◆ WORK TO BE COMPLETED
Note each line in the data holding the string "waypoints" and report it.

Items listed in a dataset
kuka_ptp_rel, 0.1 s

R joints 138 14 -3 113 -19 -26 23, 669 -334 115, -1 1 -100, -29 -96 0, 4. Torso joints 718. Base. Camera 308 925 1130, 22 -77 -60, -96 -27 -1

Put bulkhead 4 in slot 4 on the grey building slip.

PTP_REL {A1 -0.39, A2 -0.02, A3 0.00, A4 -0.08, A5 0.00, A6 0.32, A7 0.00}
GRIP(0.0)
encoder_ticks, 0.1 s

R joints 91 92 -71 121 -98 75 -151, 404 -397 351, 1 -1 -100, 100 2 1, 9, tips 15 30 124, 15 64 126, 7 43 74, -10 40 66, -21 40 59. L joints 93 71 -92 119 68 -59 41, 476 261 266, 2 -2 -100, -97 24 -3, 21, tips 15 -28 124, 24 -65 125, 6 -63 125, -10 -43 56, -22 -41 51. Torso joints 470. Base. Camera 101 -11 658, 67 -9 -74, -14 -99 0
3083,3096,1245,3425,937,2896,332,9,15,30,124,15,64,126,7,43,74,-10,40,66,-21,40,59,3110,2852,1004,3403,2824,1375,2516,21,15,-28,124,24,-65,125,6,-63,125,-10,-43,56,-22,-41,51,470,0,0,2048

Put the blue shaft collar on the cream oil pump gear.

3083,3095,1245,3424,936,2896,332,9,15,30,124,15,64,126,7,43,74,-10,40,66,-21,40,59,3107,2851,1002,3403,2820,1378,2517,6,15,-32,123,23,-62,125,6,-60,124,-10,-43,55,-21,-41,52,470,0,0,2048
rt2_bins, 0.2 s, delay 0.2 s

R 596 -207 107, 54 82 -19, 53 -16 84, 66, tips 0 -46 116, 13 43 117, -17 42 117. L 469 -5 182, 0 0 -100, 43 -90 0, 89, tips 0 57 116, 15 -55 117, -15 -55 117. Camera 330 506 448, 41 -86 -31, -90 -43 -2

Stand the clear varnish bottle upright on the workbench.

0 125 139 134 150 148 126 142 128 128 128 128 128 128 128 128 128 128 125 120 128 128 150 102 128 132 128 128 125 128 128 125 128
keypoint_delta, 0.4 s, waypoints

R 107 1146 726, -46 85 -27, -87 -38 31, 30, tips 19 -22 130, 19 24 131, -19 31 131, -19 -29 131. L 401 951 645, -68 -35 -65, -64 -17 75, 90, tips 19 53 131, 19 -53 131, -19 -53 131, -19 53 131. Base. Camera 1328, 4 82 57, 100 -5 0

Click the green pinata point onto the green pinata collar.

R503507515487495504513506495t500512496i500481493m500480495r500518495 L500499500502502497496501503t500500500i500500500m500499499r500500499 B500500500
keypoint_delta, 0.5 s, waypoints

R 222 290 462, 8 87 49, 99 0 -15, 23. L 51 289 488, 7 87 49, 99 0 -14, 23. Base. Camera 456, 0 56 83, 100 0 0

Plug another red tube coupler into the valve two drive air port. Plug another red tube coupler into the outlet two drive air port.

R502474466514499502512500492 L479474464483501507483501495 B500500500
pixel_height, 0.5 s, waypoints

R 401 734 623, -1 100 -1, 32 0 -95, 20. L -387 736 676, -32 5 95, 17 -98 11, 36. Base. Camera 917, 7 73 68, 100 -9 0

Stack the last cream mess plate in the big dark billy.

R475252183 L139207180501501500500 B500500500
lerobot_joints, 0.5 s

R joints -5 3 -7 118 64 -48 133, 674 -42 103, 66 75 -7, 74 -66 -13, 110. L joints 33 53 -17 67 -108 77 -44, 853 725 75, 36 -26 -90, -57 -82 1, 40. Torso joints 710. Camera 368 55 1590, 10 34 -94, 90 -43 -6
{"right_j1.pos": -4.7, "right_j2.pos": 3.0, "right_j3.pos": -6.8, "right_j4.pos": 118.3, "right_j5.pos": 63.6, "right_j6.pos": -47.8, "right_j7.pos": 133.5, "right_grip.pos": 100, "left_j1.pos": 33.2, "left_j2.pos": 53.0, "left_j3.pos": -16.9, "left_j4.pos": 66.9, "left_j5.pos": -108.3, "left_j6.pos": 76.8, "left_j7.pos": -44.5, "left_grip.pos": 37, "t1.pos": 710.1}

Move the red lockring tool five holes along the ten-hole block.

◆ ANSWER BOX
keypoint_delta, 0.4 s, waypoints
keypoint_delta, 0.5 s, waypoints
pixel_height, 0.5 s, waypoints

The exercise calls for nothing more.